Of course, all that jazz.
And so, yeah, I think that kind of difference dichotomy between like, you know, people focusing on the what in Ethereum and then the why in Bitcoin.
I think that's something that's something,
something I've definitely noticed kind of being in both camps.
Yeah.
No, so were there certain things that kind of,
were there like tipping points or things that you noticed that,
that kind of tipped you further and further over the edge along the way?
Like was there a certain, whether it be from like a,
whether it be learning certain things or whether it be like limitations or
or, you know, like what kind of started nudging you?
You said your friend, obviously, but like technologically looking at it,
was there certain things that you were like, wait, what about this?
Or what, you know?
Yeah, yeah.
I think there's, it was definitely not necessarily like a flip the switch kind of transition.

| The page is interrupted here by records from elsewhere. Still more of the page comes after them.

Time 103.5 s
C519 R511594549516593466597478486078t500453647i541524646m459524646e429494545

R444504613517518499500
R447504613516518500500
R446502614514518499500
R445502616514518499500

I would say, you know, the thing that really did it for me was actually this latest
craze of defy media and this, you know,
speculation. You're not digging the food tokens or what? No, I'm not digging that. No, I mean,
it's funny because like we could have it was probably, I mean, people have suggested to us as well.
Like that's something that we could have done, right? That like, like, Joe, doing a token on,
on our product and stuff like that. But for us, like, it was, it's a number of things.
I think, first of all, the, the way that the communities work themselves, I think there's a very big
difference in the way they think about like how to develop products and things in
general. For example, like high time preference versus low time preference, you know,
development in ETH is very, tends to be very high time preference. And basically that kind of,
that that's that really puts a number of things. There's tradeoffs with that kind of
thinking. Like for example, you know, um, making decisions like launching a token, a yield
farming token that might incentivize like a bunch of growth.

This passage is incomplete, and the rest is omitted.